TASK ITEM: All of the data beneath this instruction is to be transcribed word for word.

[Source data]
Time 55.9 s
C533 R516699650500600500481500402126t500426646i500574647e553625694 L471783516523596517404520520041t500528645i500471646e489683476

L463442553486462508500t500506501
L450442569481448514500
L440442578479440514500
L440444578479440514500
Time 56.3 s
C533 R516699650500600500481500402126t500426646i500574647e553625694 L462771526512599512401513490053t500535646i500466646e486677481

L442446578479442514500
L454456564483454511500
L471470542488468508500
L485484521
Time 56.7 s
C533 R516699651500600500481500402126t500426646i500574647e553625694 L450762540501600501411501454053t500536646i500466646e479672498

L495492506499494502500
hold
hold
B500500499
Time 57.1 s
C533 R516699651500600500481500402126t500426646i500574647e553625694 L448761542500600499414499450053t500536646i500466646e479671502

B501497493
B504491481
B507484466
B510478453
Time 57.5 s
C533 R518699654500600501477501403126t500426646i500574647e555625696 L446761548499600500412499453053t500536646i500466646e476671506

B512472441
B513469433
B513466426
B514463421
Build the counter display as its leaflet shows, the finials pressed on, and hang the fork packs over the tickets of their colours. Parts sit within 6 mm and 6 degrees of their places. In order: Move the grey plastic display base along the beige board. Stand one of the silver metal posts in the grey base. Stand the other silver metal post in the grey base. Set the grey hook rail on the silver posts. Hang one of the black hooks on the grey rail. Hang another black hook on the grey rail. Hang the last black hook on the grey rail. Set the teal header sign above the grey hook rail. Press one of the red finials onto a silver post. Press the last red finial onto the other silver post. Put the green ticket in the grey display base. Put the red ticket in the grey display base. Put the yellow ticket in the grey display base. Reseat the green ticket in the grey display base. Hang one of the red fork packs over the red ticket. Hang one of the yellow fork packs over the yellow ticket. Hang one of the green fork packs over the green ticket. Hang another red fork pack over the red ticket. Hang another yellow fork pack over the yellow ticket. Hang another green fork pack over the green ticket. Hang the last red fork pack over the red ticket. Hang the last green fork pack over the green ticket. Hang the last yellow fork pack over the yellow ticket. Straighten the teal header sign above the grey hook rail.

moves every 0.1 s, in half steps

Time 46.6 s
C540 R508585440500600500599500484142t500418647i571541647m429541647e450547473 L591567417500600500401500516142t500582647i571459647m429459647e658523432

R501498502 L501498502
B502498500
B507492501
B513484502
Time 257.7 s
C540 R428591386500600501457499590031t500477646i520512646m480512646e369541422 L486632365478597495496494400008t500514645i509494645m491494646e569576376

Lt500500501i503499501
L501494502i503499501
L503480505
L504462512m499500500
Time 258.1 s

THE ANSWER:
Time 55.9 s
C533 R516699650500600500481500402126t500426646i500574647e553625694 L471783516523596517404520520041t500528645i500471646e489683476

L463442553486462508500t500506501
L450442569481448514500
L440442578479440514500
L440444578479440514500
Time 56.3 s
C533 R516699650500600500481500402126t500426646i500574647e553625694 L462771526512599512401513490053t500535646i500466646e486677481

L442446578479442514500
L454456564483454511500
L471470542488468508500
L485484521
Time 56.7 s
C533 R516699651500600500481500402126t500426646i500574647e553625694 L450762540501600501411501454053t500536646i500466646e479672498

L495492506499494502500
hold
hold
B500500499
Time 57.1 s
C533 R516699651500600500481500402126t500426646i500574647e553625694 L448761542500600499414499450053t500536646i500466646e479671502

B501497493
B504491481
B507484466
B510478453
Time 57.5 s
C533 R518699654500600501477501403126t500426646i500574647e555625696 L446761548499600500412499453053t500536646i500466646e476671506

B512472441
B513469433
B513466426
B514463421
Build the counter display as its leaflet shows, the finials pressed on, and hang the fork packs over the tickets of their colours. Parts sit within 6 mm and 6 degrees of their places. In order: Move the grey plastic display base along the beige board. Stand one of the silver metal posts in the grey base. Stand the other silver metal post in the grey base. Set the grey hook rail on the silver posts. Hang one of the black hooks on the grey rail. Hang another black hook on the grey rail. Hang the last black hook on the grey rail. Set the teal header sign above the grey hook rail. Press one of the red finials onto a silver post. Press the last red finial onto the other silver post. Put the green ticket in the grey display base. Put the red ticket in the grey display base. Put the yellow ticket in the grey display base. Reseat the green ticket in the grey display base. Hang one of the red fork packs over the red ticket. Hang one of the yellow fork packs over the yellow ticket. Hang one of the green fork packs over the green ticket. Hang another red fork pack over the red ticket. Hang another yellow fork pack over the yellow ticket. Hang another green fork pack over the green ticket. Hang the last red fork pack over the red ticket. Hang the last green fork pack over the green ticket. Hang the last yellow fork pack over the yellow ticket. Straighten the teal header sign above the grey hook rail.

moves every 0.1 s, in half steps

Time 46.6 s
C540 R508585440500600500599500484142t500418647i571541647m429541647e450547473 L591567417500600500401500516142t500582647i571459647m429459647e658523432

R501498502 L501498502
B502498500
B507492501
B513484502
Time 257.7 s
C540 R428591386500600501457499590031t500477646i520512646m480512646e369541422 L486632365478597495496494400008t500514645i509494645m491494646e569576376

Lt500500501i503499501
L501494502i503499501
L503480505
L504462512m499500500
Time 258.1 s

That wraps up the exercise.